Roadmap to Healthy Aging: Dental Health

By Lynn Kiangsoontra, DDS

Prosthodontist and Assistant Clinical Professor, Department of Preventive and Restorative Dental Sciences School of Dentistry, University of California, San Francisco

Are There Oral Health Issues Specific To Women?

Women tend to experience more changes to their gums throughout their life compared with men due to changes in hormone levels. Also, women taking oral contraceptives can sometimes experience inflamed gums because birth control pills mimic the effects of pregnancy.

How Might A Woman’s Age Or Stage In Life Affect Her Oral Health?

The various hormonal changes that a woman undergoes throughout her life can definitely affect her oral health or, more specifically, the health of her gums and how they react to plaque. These changes can arise during puberty, pregnancy, and menopause.

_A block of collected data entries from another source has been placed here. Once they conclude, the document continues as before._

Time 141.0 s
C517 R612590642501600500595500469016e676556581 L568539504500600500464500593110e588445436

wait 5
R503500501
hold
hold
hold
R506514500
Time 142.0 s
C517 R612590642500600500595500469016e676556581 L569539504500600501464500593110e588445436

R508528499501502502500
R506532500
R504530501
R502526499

Also, as women age they might be taking more medication to address their medical conditions or illnesses. Xerostomia (dry mouth) can develop when a patient takes multiple medications or receives medical treatment for cancer; and because of the dry oral conditions, these women might be more prone to developing dental cavities.

How Should A Woman’s Oral Hygiene Routine Accommodate Changes Related To Age?

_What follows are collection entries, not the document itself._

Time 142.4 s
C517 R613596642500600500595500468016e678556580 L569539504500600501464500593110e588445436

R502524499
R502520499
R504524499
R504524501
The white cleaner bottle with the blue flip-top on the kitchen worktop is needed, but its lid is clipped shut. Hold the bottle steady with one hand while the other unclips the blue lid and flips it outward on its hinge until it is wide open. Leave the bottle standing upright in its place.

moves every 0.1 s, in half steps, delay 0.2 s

Because a woman’s gums can react differently to plaque during puberty, pregnancy, and menopause, extra care and thoroughness should be given to brushing and flossing.

Beyond Oral Health, What Health Concerns Might Be Diagnosed Through Regular Dental Visits?

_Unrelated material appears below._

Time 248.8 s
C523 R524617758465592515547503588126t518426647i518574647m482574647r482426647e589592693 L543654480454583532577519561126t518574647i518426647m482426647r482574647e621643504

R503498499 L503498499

Regular dental exams can actually save lives when it comes to oral cancer. Much like other cancers in the body, the key to beating oral cancer is all about early detection. Some oral cancer lesions are painless and can go completely undetected by the patient. If patients come in for annual exams, however, their dentist can examine their oral tissues on a regular basis and detect any suspicious lesions early on, before they have a chance to develop into something more serious or irreversible.

Regular dental exams can also help detect potentially undiagnosed conditions such as gastroesophageal reflux disease (acid reflux). There are times when patients are not aware that they have this condition, and constant erosion from the low acidity can cause severe enamel wear over time and wear away their teeth. When dentists see signs that indicate possible acid reflux, they can inform their patients and have them referred to a physician for appropriate diagnostic tests and treatment.

Can You Describe How Gum Disease Can Be Linked To Other Health Issues Common In Women, Such As Heart Disease, Stroke, And Diabetes?

Gum disease is essentially a bacterial infection of the gums, and this bacteria can easily enter the bloodstream and contribute to other systemic conditions in the body, such as heart disease, stroke, diabetes, and premature birth. For example, people with heart disease who have prosthetic valves or congenital heart defects can be at risk of infection if bacteria from the gums travel into the bloodstream during treatment. In addition, researchers have found that inflammation can contribute to these conditions, and gum disease is essentially inflammation and infection in the oral cavity.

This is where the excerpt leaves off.